“Regulasi pelabelan ini semata untuk perlindungan kesehatan masyarakat,” tegas Kepala Badan Pengawas Obat dan Makanan (BPOM) Penny K. Lukito.
Lebih lanjut, ia menjelaskan regulasi pelabelan tersebut mengacu pada hasil kajian dan riset mutakhir di berbagai negara terkait risiko paparan BPA pada kesehatan publik.
"Semua kajian (scientific research) lebih kepada risiko yang sangat tinggi terhadap kesehatan akibat dari BPA," sebutnya.
Baca juga: Pakar Sebut Penolakan Regulasi Galon BPA Kaburkan Problem Sampah Plastik yang Sebenarnya
Lewat pelabelan, pelaku industri pun diharapkan akan termotivasi untuk berinovasi dalam menghadirkan kemasan air minum yang aman bagi masyarakat.
Rekan sekantor Penny, Deputi Bidang Pengawasan Pangan Olahan BPOM Rita Endang turut menampik tudingan bahwa pelabelan BPA adalah vonis mati bagi industri air kemasan. Menurutnya, pandangan tersebut keliru karena pelabelan risiko BPA pada dasarnya hanya menyasar produk air galon bermerek atau yang memiliki izin edar.
"Regulasi pelabelan BPA tidak menyasar industri depot air minum.
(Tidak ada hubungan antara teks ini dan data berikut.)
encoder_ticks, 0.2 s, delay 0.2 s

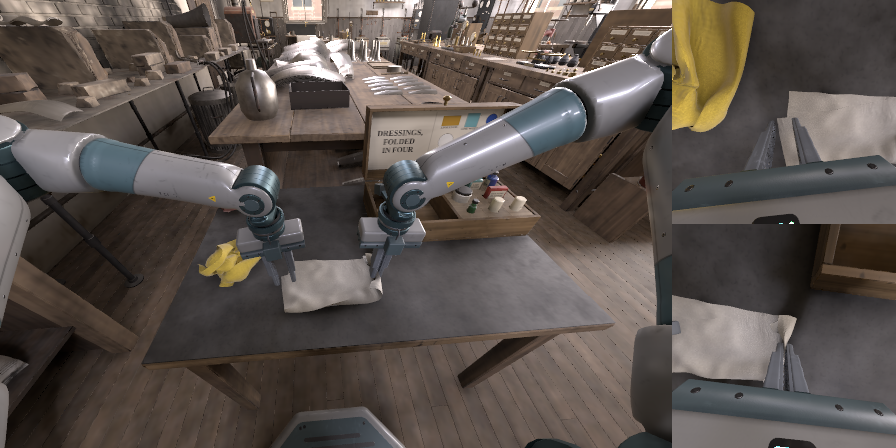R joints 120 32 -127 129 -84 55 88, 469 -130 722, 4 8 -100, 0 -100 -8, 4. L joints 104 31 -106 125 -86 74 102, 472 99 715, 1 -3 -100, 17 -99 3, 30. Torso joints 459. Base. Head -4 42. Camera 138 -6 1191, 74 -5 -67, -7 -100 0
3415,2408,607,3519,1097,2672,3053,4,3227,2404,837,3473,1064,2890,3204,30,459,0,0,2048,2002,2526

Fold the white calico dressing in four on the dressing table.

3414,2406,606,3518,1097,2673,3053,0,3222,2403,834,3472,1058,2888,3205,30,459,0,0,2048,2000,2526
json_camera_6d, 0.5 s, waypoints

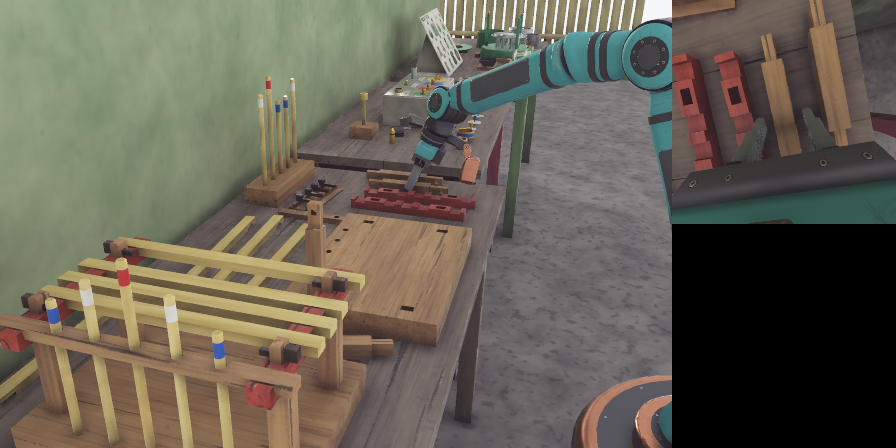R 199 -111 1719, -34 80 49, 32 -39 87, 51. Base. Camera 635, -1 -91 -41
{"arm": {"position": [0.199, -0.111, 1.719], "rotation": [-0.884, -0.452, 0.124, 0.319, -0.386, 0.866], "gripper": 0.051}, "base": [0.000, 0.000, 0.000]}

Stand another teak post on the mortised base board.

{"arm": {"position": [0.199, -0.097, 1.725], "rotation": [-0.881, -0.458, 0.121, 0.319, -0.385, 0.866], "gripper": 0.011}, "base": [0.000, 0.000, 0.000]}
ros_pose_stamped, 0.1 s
Sejauh ini sudah ada 6.700 izin edar air kemasan yang dikeluarkan BPOM," ujar Rita.
Rita menjelaskan, saat ini terdapat sekitar 50 juta lebih warga Indonesia yang sehari-harinya mengonsumsi air kemasan bermerek.
Dari total 21 miliar liter produksi industri air kemasan per tahunnya, 22 persen di antaranya beredar dalam bentuk galon isi ulang. Dari yang terakhir, 96,4 persen berupa galon berbahan plastik keras polikarbonat.
"Artinya 96,4 persen itu mengandung BPA. Hanya 3,6 persen yang PET (Polietilena tereftalat). Inilah alasan kenapa BPOM memprioritaskan pelabelan risiko BPA pada galon guna ulang," katanya.